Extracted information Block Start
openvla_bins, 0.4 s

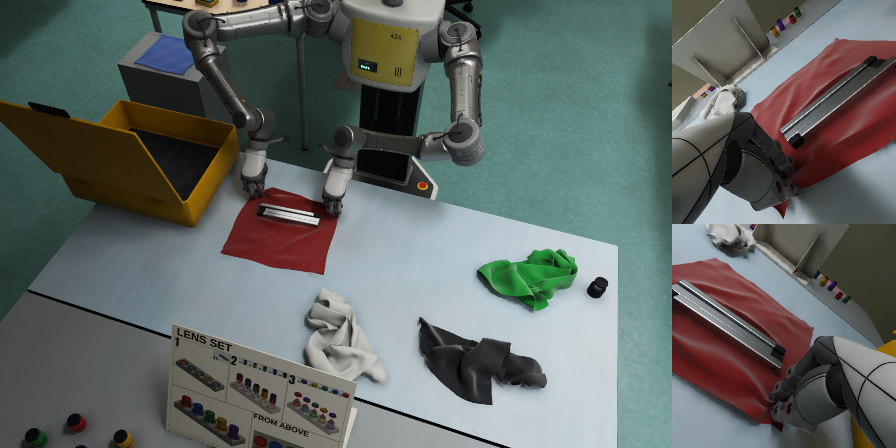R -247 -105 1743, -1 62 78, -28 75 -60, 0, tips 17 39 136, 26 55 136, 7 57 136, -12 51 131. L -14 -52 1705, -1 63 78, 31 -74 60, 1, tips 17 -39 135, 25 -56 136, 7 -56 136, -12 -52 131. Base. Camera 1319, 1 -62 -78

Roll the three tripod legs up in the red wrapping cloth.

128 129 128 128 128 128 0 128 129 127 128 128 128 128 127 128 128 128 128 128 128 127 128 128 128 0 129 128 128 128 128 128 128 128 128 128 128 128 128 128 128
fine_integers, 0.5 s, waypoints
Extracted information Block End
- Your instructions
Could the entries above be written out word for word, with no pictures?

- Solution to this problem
openvla_bins, 0.4 s

R -247 -105 1743, -1 62 78, -28 75 -60, 0, tips 17 39 136, 26 55 136, 7 57 136, -12 51 131. L -14 -52 1705, -1 63 78, 31 -74 60, 1, tips 17 -39 135, 25 -56 136, 7 -56 136, -12 -52 131. Base. Camera 1319, 1 -62 -78

Roll the three tripod legs up in the red wrapping cloth.

128 129 128 128 128 128 0 128 129 127 128 128 128 128 127 128 128 128 128 128 128 127 128 128 128 0 129 128 128 128 128 128 128 128 128 128 128 128 128 128 128
fine_integers, 0.5 s, waypoints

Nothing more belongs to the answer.